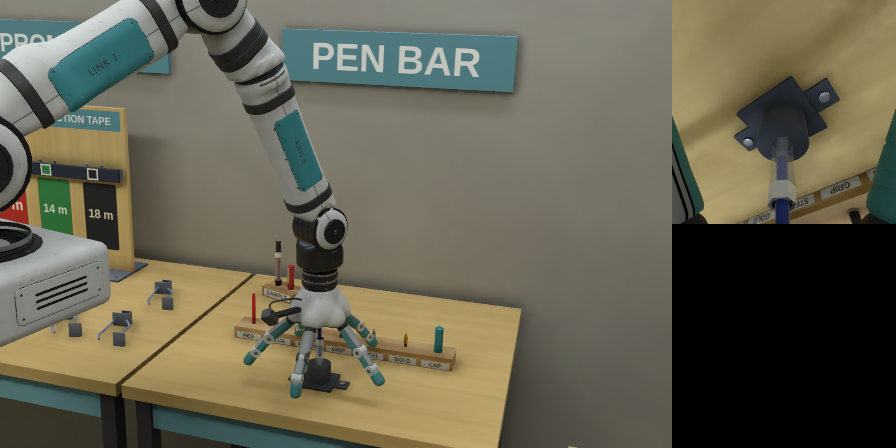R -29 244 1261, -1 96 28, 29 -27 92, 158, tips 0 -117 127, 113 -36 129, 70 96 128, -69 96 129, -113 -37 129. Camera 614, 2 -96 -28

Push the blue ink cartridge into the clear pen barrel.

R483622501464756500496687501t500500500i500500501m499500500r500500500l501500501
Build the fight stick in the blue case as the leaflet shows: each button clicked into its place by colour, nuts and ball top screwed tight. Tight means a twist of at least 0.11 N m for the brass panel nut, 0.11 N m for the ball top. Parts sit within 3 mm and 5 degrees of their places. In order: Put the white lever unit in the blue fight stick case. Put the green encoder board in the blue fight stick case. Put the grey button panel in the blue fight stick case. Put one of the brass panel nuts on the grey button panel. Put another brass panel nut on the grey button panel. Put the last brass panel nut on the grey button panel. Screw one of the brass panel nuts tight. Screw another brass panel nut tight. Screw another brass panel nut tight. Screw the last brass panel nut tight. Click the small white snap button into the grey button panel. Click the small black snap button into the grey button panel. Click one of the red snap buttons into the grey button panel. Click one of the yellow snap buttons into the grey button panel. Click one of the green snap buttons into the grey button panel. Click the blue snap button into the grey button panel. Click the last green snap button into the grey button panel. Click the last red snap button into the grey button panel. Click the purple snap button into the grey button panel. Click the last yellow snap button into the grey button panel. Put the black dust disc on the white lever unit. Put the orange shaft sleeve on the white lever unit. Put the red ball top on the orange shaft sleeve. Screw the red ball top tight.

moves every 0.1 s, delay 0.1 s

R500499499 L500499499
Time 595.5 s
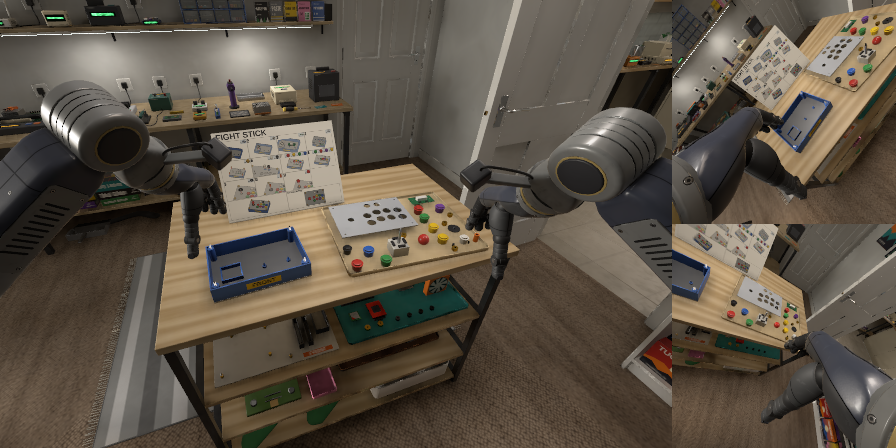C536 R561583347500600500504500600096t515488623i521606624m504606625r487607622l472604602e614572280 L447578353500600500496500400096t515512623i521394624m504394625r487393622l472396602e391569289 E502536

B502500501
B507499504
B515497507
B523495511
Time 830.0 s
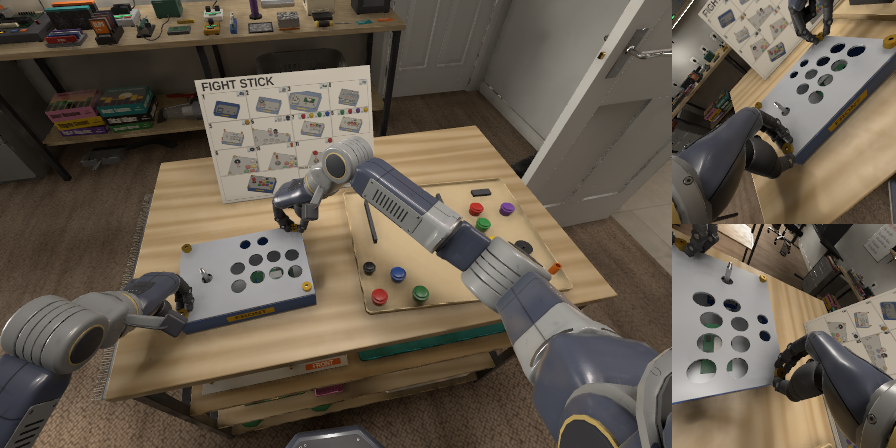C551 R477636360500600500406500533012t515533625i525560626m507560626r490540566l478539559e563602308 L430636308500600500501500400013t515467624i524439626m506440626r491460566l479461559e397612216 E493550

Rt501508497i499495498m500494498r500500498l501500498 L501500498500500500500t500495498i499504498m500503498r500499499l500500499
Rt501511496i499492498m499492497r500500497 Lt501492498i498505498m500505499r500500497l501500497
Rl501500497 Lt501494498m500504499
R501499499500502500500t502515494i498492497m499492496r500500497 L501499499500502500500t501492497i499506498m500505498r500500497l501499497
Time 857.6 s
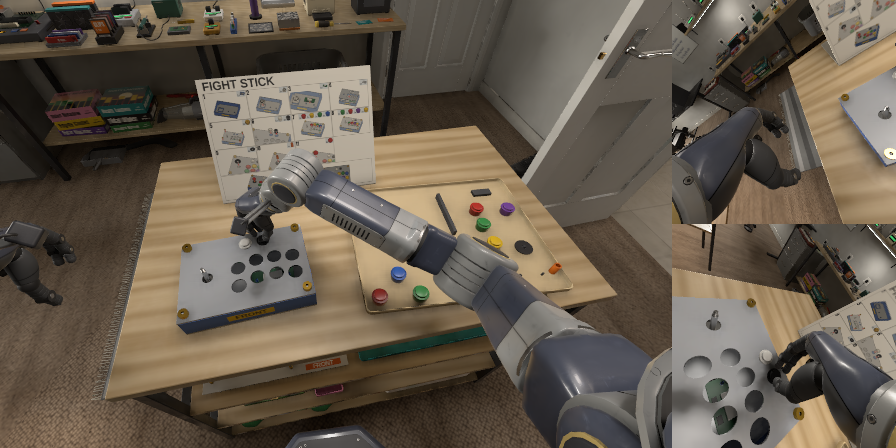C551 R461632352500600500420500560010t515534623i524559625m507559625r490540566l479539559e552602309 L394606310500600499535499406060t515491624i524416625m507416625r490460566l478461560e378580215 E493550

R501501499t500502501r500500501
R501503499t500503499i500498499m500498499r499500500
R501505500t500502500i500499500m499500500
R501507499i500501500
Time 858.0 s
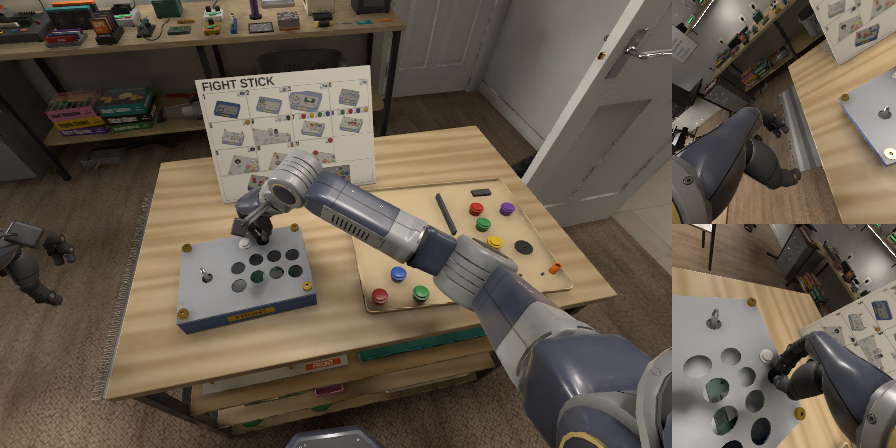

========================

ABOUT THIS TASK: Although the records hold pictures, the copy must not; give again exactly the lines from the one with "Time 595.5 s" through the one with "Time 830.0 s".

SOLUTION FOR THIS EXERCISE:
Time 595.5 s
C536 R561583347500600500504500600096t515488623i521606624m504606625r487607622l472604602e614572280 L447578353500600500496500400096t515512623i521394624m504394625r487393622l472396602e391569289 E502536

B502500501
B507499504
B515497507
B523495511
Time 830.0 s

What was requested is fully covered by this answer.